Proof of L'Hospital with power series

Question

I'm having a bit of problem with this question. I feel like I have to prove the l'hospital's rule but I don't know where to start especially because I have to use the power series.

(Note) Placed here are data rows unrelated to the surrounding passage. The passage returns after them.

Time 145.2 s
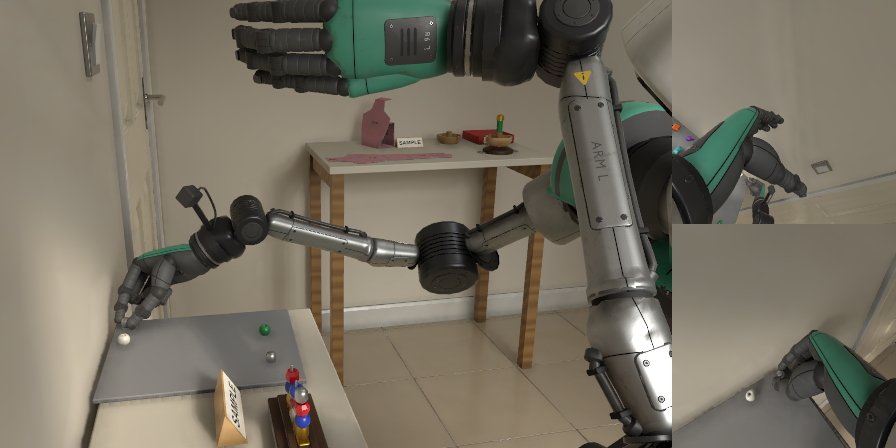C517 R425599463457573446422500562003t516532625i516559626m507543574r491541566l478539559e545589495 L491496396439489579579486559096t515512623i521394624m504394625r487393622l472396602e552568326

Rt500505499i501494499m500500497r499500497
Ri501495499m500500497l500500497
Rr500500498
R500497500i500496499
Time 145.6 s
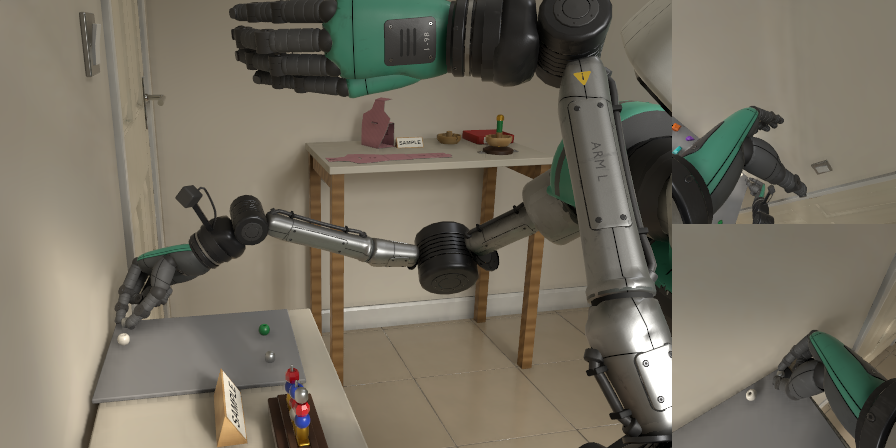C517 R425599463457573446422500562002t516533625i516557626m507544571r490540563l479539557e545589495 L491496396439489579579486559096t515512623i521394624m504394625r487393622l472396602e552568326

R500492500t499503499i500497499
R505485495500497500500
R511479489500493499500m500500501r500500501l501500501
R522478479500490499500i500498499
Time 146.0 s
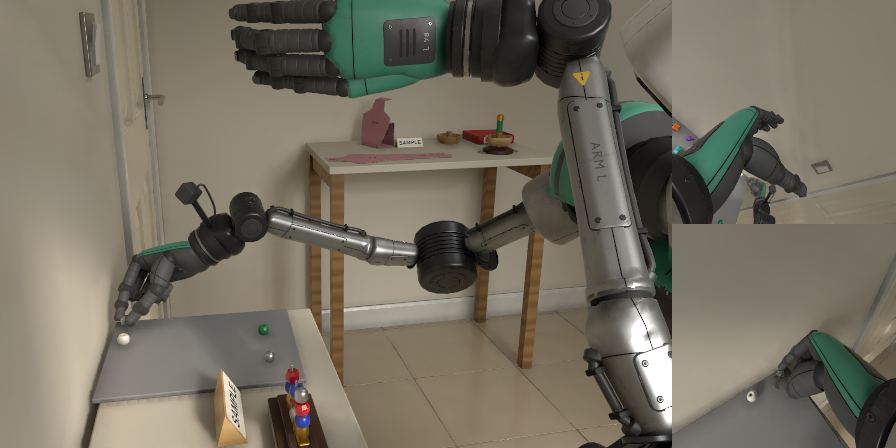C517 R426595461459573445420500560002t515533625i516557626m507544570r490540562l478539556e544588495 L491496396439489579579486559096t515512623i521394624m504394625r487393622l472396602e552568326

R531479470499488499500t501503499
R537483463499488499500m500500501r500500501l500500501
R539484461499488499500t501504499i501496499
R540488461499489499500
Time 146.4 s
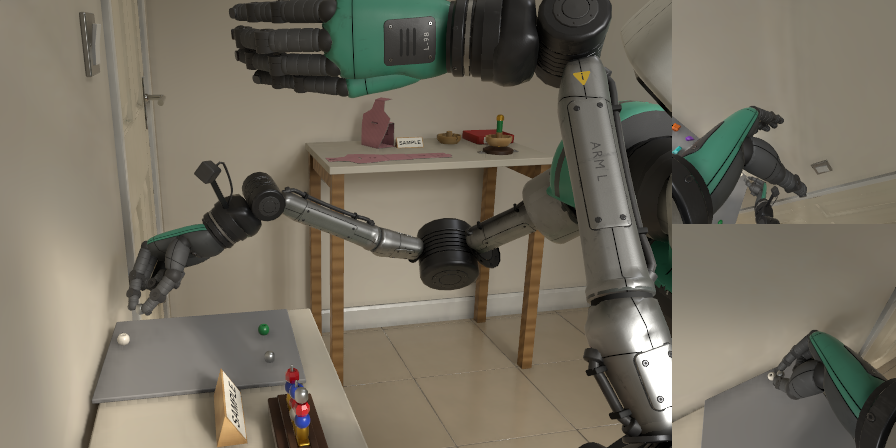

Suppose that the power series $\sum_{n=0}^\infty a_nx^n$ and $\sum_{n=0}^\infty b_nx^n$ converge in some non-trivial interval centered at zero, and consider functions $f(x)=\sum_{n=0}^\infty a_nx^n$ and $g(x)=\sum_{n=0}^\infty b_nx^n$. Prove (without using L'Hospital's Rule!) that if $\displaystyle\lim_{x\to 0}f(x)=\lim_{x\to 0}g(x) = 0$, then

$$\lim_{x\to 0}\frac{f(x)}{g(x)} = \lim_{x\to 0}\frac{f'(x)}{g'(x)}.$$

Answer 1

Hint. First note, that $$ 0 = \lim_{x\to 0} f(x) = \lim_{x\to 0}\sum_n a_nx^n = a_0 $$ and likewise $b_0 = 0$.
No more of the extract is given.